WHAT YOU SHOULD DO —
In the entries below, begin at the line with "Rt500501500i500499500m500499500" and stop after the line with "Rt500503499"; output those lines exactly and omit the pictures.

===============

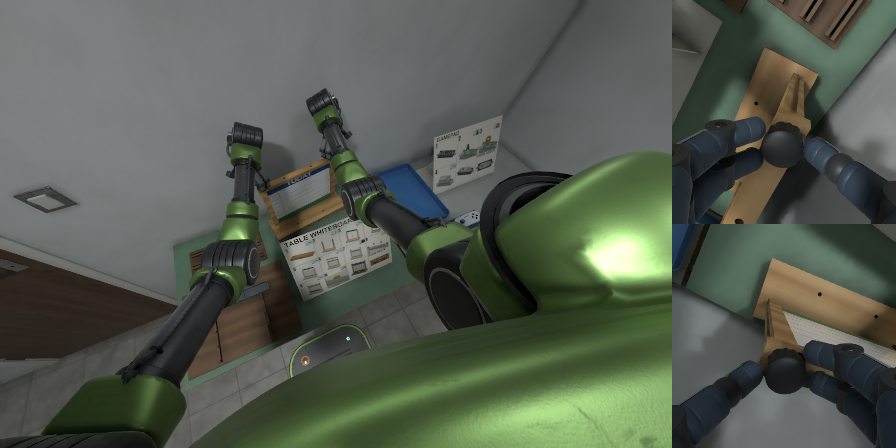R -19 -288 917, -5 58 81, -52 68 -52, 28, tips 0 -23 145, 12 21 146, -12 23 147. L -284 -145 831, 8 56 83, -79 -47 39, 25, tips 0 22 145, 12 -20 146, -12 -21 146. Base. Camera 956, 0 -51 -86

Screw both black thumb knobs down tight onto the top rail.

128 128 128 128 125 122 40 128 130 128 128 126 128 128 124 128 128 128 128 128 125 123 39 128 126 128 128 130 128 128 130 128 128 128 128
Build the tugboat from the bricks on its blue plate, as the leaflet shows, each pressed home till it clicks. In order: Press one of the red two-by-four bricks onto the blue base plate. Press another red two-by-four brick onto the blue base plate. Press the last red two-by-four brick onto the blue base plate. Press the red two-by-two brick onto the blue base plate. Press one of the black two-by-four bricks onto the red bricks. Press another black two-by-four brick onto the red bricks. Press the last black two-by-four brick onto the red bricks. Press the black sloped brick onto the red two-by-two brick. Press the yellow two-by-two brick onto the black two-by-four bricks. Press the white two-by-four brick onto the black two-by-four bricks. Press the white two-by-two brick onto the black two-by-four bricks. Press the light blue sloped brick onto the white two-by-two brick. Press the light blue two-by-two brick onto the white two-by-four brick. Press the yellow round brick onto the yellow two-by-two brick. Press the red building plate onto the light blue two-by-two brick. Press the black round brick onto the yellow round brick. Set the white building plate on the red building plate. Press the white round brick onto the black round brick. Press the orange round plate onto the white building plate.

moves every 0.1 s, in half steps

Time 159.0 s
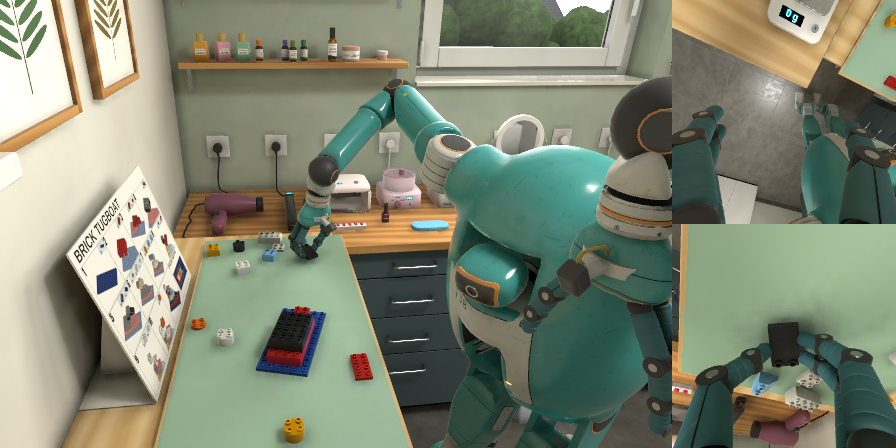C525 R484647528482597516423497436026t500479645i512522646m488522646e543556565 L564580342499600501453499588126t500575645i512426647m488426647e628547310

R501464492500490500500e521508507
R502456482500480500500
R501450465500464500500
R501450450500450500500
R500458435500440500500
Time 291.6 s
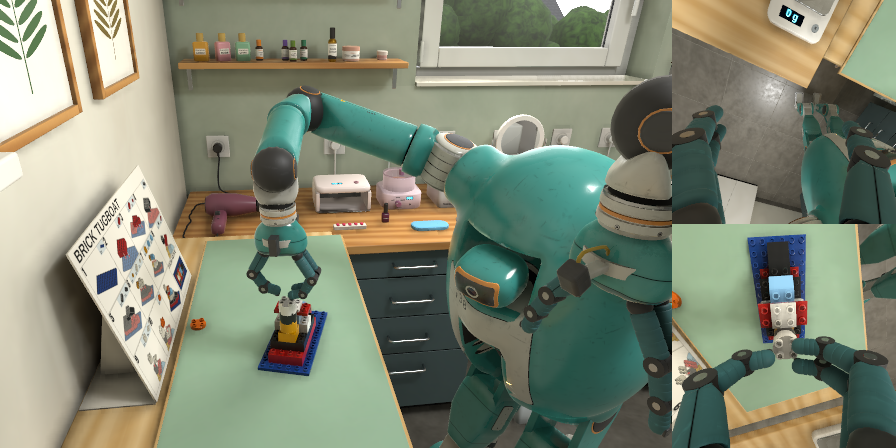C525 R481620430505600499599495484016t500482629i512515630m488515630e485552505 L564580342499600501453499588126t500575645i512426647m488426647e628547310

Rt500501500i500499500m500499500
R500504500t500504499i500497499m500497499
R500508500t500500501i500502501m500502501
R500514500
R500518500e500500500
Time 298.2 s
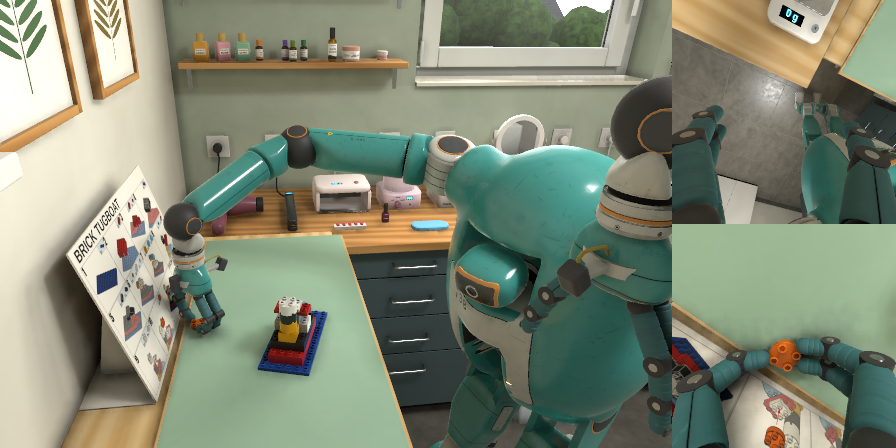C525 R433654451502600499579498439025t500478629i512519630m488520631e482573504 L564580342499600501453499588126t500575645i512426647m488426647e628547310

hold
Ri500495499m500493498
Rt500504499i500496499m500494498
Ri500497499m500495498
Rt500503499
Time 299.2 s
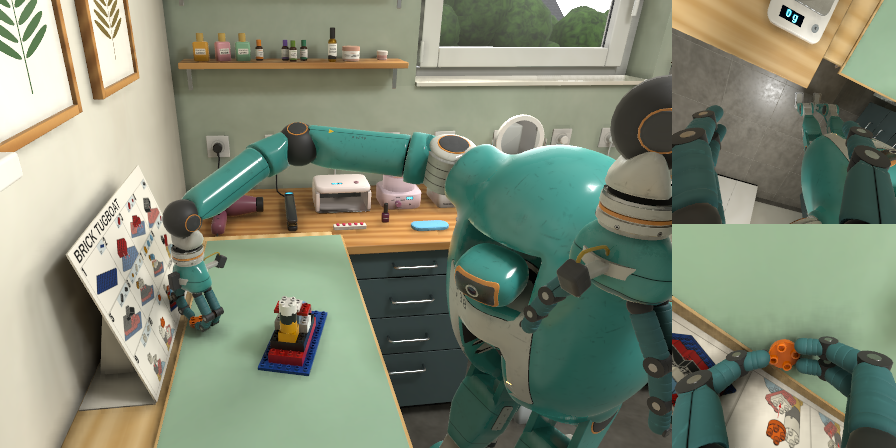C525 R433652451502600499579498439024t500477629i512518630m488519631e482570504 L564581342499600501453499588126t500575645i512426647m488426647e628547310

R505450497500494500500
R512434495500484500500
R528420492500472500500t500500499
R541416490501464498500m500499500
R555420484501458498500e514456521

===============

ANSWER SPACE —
Rt500501500i500499500m500499500
R500504500t500504499i500497499m500497499
R500508500t500500501i500502501m500502501
R500514500
R500518500e500500500
Time 298.2 s
C525 R433654451502600499579498439025t500478629i512519630m488520631e482573504 L564580342499600501453499588126t500575645i512426647m488426647e628547310

hold
Ri500495499m500493498
Rt500504499i500496499m500494498
Ri500497499m500495498
Rt500503499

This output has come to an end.